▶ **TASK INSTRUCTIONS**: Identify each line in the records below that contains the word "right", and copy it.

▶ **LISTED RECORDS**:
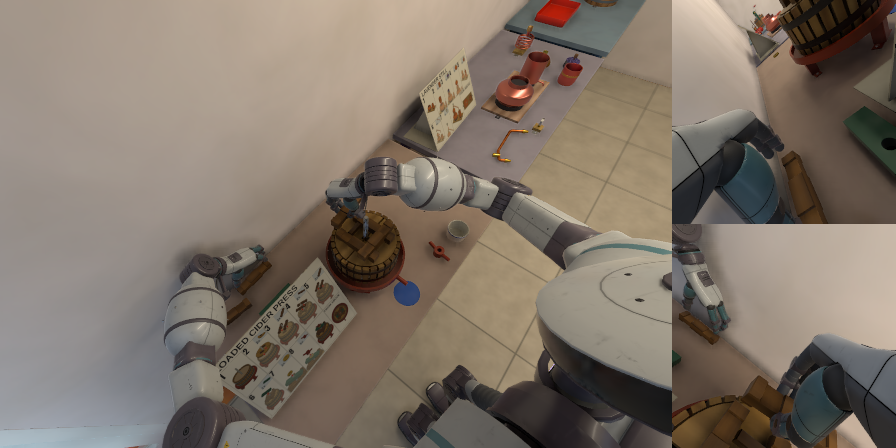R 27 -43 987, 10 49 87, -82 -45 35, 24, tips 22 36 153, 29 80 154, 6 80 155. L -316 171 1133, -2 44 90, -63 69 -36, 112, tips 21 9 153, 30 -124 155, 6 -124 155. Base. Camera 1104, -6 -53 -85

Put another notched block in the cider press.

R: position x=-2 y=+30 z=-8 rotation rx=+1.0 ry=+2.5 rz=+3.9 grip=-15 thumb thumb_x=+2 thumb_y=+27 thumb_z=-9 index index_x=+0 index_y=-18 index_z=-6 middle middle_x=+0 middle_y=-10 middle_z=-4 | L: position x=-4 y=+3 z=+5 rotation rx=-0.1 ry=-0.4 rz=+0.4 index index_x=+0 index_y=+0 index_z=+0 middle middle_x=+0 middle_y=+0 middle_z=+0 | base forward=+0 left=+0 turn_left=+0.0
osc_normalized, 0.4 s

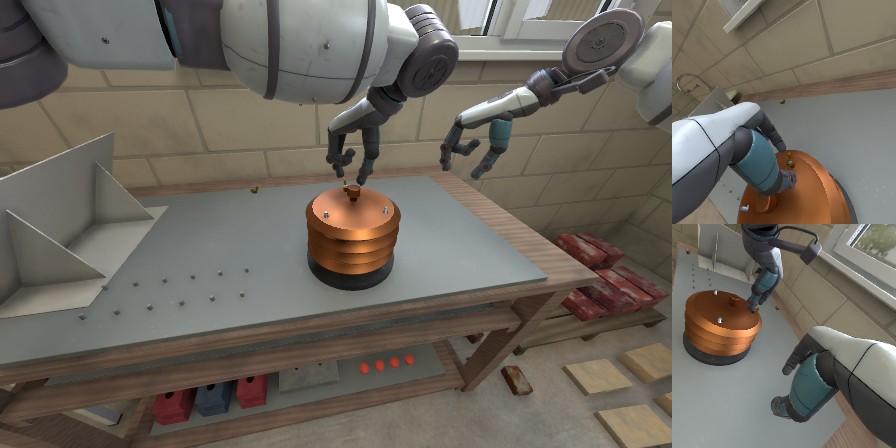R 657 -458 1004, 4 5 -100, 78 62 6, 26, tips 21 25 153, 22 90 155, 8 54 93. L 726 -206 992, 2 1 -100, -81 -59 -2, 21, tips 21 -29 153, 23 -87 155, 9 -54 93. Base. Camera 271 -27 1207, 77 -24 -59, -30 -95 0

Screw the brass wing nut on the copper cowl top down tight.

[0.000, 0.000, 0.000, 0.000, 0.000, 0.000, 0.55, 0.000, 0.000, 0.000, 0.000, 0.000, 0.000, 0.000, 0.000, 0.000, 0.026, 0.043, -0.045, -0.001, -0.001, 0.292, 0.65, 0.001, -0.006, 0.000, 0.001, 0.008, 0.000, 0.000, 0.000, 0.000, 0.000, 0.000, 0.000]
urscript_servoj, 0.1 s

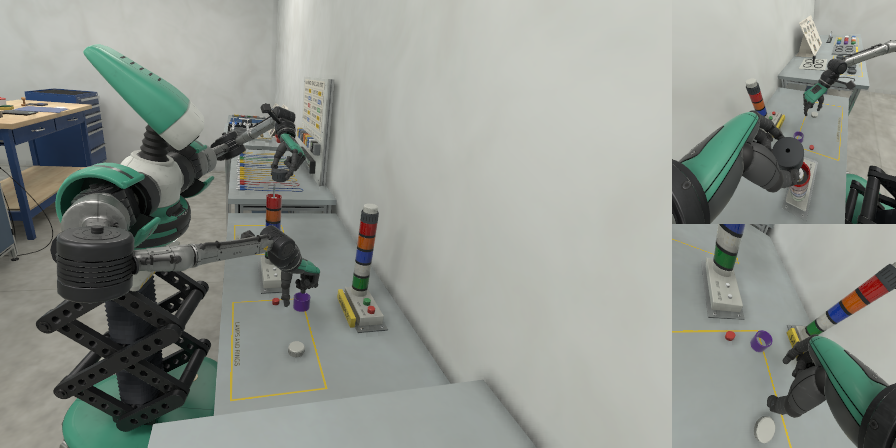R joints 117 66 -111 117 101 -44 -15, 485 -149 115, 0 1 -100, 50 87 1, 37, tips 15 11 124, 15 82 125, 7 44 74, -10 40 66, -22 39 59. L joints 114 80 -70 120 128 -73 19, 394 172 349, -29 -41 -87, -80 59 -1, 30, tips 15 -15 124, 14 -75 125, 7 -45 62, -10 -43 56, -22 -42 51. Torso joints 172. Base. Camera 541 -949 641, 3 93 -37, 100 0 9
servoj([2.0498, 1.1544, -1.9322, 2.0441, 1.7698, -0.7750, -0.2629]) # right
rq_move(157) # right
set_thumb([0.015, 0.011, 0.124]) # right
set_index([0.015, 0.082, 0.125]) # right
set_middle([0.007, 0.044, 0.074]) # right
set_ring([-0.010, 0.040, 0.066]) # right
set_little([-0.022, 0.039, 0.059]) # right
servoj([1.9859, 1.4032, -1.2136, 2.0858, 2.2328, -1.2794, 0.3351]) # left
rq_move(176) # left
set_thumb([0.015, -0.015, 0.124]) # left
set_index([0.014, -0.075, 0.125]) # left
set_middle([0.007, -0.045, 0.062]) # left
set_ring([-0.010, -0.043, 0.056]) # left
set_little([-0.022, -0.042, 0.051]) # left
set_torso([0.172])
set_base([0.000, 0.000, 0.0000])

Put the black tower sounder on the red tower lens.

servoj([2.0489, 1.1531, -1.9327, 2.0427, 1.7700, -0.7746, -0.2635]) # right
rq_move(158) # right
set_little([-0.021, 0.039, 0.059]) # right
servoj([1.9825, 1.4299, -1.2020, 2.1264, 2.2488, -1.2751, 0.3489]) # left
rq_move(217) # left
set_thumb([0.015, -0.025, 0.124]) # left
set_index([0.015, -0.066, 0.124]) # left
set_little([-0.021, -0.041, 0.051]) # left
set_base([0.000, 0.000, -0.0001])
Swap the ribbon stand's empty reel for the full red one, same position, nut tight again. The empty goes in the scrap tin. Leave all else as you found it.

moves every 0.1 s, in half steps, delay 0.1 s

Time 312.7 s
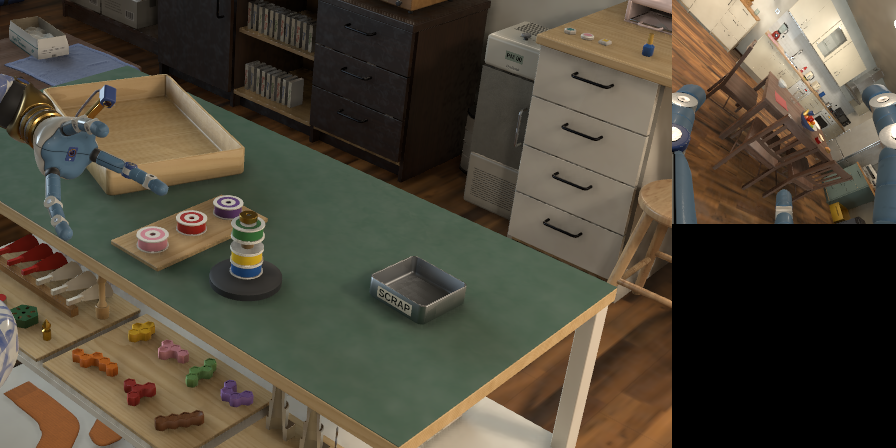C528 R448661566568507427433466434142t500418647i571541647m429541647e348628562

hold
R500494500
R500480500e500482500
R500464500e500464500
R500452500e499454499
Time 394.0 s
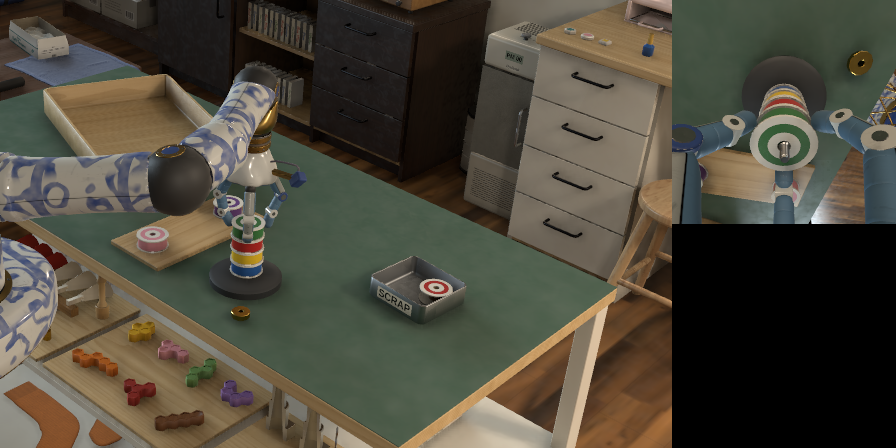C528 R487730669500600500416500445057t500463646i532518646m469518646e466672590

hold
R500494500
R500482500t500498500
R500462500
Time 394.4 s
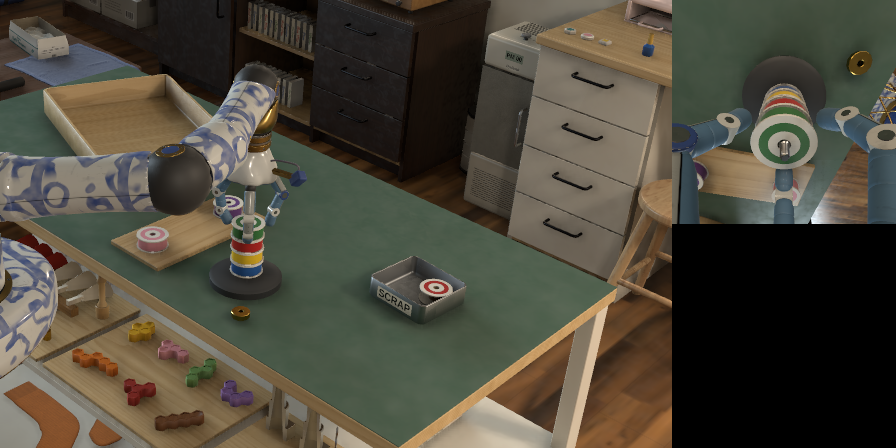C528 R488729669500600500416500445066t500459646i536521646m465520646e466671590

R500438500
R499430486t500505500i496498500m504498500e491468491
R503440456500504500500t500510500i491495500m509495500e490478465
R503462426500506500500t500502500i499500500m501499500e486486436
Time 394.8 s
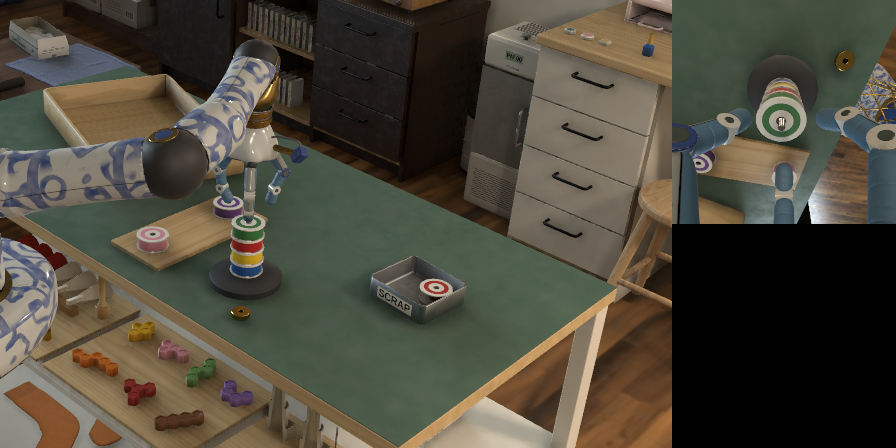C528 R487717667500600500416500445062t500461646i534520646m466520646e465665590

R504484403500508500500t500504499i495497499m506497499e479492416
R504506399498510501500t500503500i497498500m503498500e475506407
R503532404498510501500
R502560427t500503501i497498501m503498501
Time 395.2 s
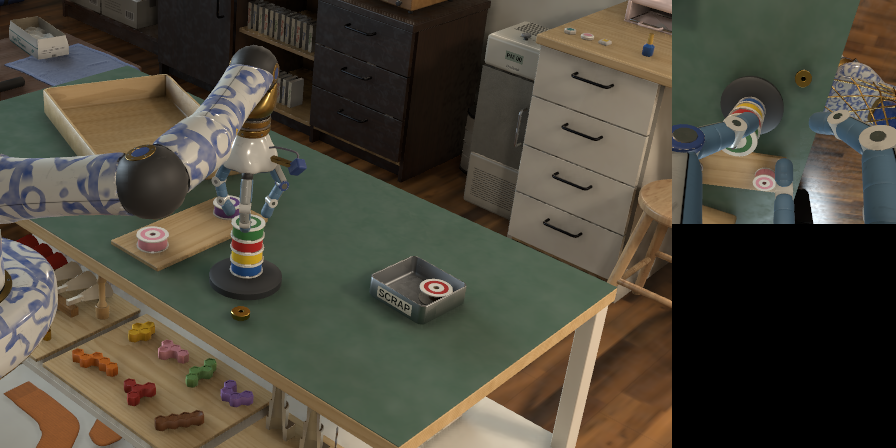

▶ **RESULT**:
servoj([2.0498, 1.1544, -1.9322, 2.0441, 1.7698, -0.7750, -0.2629]) # right
rq_move(157) # right
set_thumb([0.015, 0.011, 0.124]) # right
set_index([0.015, 0.082, 0.125]) # right
set_middle([0.007, 0.044, 0.074]) # right
set_ring([-0.010, 0.040, 0.066]) # right
set_little([-0.022, 0.039, 0.059]) # right
servoj([2.0489, 1.1531, -1.9327, 2.0427, 1.7700, -0.7746, -0.2635]) # right
rq_move(158) # right
set_little([-0.021, 0.039, 0.059]) # right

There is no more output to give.